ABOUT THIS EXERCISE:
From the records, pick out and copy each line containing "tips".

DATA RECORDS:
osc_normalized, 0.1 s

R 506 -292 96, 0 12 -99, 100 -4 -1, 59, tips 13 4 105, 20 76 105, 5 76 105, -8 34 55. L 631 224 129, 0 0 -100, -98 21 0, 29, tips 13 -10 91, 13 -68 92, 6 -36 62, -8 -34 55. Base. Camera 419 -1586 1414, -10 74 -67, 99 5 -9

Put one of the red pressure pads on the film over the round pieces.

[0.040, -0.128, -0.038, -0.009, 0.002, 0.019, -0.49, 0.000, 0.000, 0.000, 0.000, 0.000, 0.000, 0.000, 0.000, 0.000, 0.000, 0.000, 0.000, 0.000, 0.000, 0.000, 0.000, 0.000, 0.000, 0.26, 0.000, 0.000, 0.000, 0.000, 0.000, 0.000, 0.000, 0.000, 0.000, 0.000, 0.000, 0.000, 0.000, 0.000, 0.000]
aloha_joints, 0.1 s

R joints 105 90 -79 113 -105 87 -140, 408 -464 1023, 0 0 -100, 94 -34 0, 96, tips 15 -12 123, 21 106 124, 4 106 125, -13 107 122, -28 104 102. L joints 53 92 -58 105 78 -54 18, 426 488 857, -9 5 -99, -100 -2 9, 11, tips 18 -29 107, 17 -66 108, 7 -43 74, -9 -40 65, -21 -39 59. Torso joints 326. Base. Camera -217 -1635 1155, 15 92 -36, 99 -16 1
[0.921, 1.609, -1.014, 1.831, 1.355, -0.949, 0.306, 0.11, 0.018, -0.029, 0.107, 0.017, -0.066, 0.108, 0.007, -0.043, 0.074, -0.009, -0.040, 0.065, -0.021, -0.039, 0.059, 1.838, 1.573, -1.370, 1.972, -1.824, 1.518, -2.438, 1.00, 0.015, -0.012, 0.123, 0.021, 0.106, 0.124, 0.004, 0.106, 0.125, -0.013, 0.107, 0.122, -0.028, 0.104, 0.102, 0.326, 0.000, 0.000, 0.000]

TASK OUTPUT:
R 506 -292 96, 0 12 -99, 100 -4 -1, 59, tips 13 4 105, 20 76 105, 5 76 105, -8 34 55. L 631 224 129, 0 0 -100, -98 21 0, 29, tips 13 -10 91, 13 -68 92, 6 -36 62, -8 -34 55. Base. Camera 419 -1586 1414, -10 74 -67, 99 5 -9
R joints 105 90 -79 113 -105 87 -140, 408 -464 1023, 0 0 -100, 94 -34 0, 96, tips 15 -12 123, 21 106 124, 4 106 125, -13 107 122, -28 104 102. L joints 53 92 -58 105 78 -54 18, 426 488 857, -9 5 -99, -100 -2 9, 11, tips 18 -29 107, 17 -66 108, 7 -43 74, -9 -40 65, -21 -39 59. Torso joints 326. Base. Camera -217 -1635 1155, 15 92 -36, 99 -16 1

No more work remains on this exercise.